Common Health Concerns in Senior Dogs That Pet Owners Should Avoid

No matter how big our pets get, most of us believe that our dogs will remain puppy-like with us for all time. At the same time, you may not think that your beloved pets are growing older. It is crucial to look for health conditions in senior dogs to help enhance their overall health. You can browse the common health issues that can impact your pet’s aged years below.

When can a dog be considered a senior?

Although it depends on the breed, a dog is senior if it reaches seven years. According to American Veterinary Medical Association (AVMA), large species live longer than smaller ones. For example, when the Great Dane is considered a senior dog at six years of age, a Chihuahua could not achieve the same level until 8 or 9 years old. Other factors may influence the aging process, such as the environment and genetics. When you begin to notice indications of age-related problems in your dog, you consider them seniors regardless of age.

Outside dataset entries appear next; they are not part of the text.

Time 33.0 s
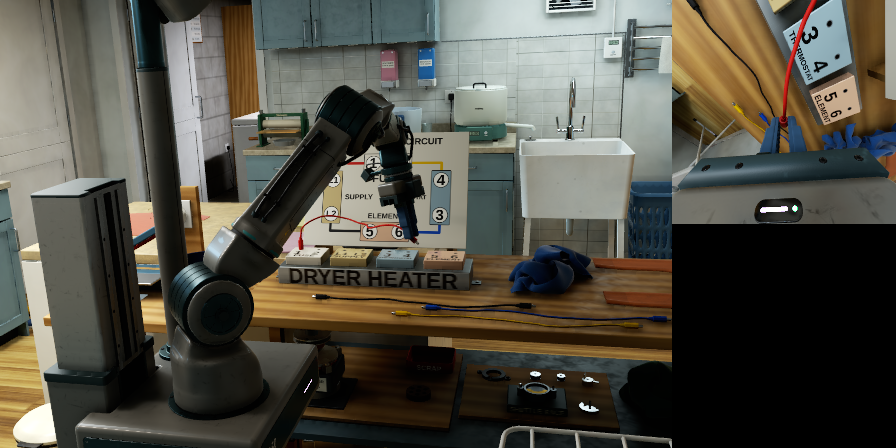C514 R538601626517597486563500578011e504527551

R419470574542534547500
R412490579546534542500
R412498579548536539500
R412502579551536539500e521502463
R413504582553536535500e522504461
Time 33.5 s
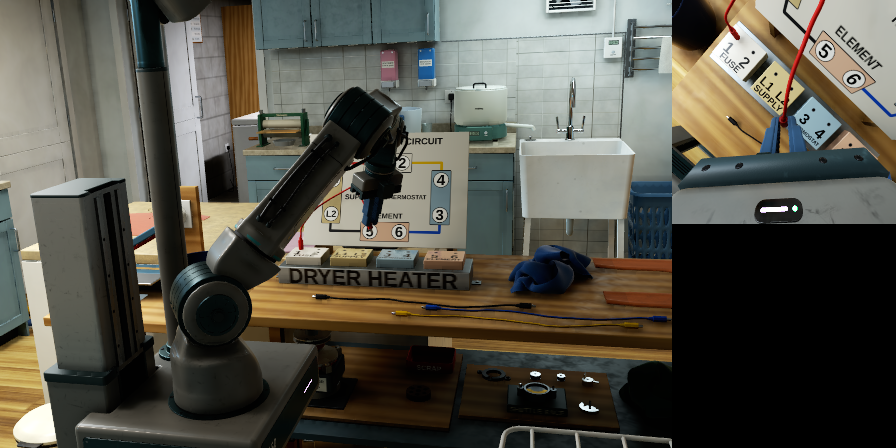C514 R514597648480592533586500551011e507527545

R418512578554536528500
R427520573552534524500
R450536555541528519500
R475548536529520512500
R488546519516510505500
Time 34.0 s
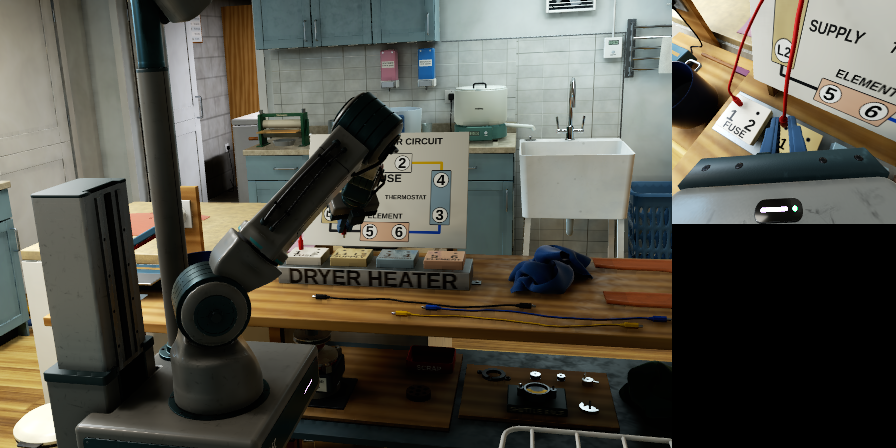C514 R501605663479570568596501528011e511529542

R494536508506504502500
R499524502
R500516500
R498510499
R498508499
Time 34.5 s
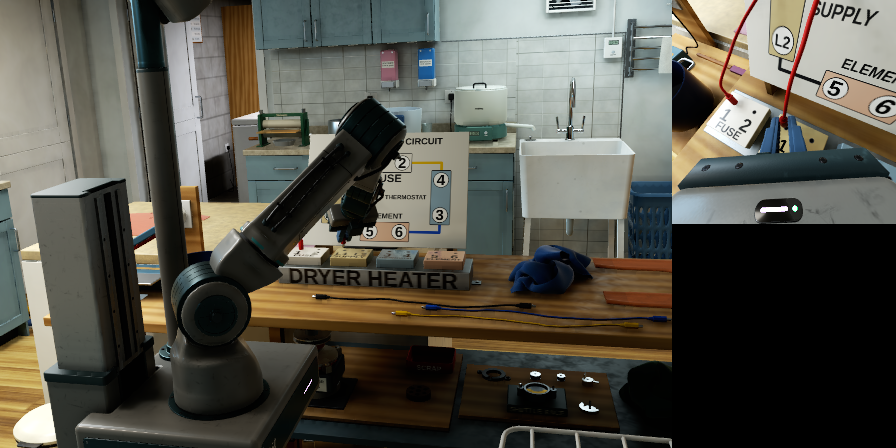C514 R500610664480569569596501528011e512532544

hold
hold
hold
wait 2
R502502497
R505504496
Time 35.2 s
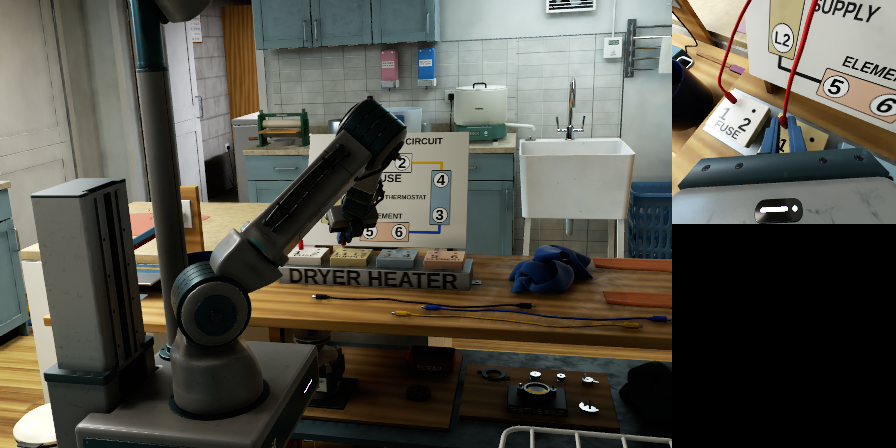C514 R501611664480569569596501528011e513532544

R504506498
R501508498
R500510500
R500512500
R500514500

Common Health Problems for Senior Canines

Obesity

Your dog’s weight can have an essential factor in their health, especially when they age and become less active. Dogs that weigh more are more susceptible to diseases, such as being overweight. Being overweight can make it harder to treat joint issues and heart problems. Reduce their food intake as your dog ages down to avoid such issues. Also, letting your pet do light exercise can help reduce weight. If endurance is the issue, you can do short walks now and then instead of one or two long walks.

Growths and Tumors

Older dogs are more likely to develop lumps and bumps. A vet with experience should inspect them to determine if it is cancerous. The good news is that many are not cancerous and benign. They are warts, moles, or fatty tumors. They usually don’t require surgery for removal unless they cause discomfort for your dog.

Kidney Problems

As kidneys age, they become less effective. There isn’t an exact cure to treat chronic kidney problems, but it can be managed with the proper treatment to extend your pet’s life span and increase the quality of their living. Regular blood tests to monitor your dog’s senior years can identify the early stages of kidney problems. Additionally, a healthy diet will ensure that your pet’s kidneys are fit and healthy. If you have any concerns about your pet’s food, do not hesitate to inquire from veterinary Kittrell, NC.

Dementia

Dogs can experience changes in their growth as they age, much like people who have Alzheimer’s. The signs may appear mild initially but can quickly become severe, leading to a decline in health. The symptoms of dog dementia include confusion, walking around like a lost soul in the middle of nowhere, urinary or fecal accidents, walking on one side or the other of an open door, and much more. So, if you worry about such a condition of your pet, be sure to get immediate assistance from a trusted professional and find out here.

Gum Disease

Gingivitis is the name used to describe gum inflammation. Dogs, as well as humans, are more susceptible to suffering from this. When bacteria in the mouth shift into plaque on the teeth, gums suffer and become inflamed. If not treated immediately, it could progress to periodontitis and cause gums to recede. It is possible to notice that your pet’s gums could get tender and bleed when suffering from this condition. Additionally, the infection could be transmitted to your pet’s bloodstream and cause damage to other body parts such as internal organs.

To free your pet from experiencing severe gum problems, you can visit any veterinarian for a dog or cat dental care near you.

The aging process for canines isn’t as simple as it occurs to human beings. So, the best support you can offer your pets who are getting older is making them attend regular visits to the vet you trust. It can help you spot likely health issues. Also, being aware of their unusual behavior and reporting it to a specialist will help prevent illness.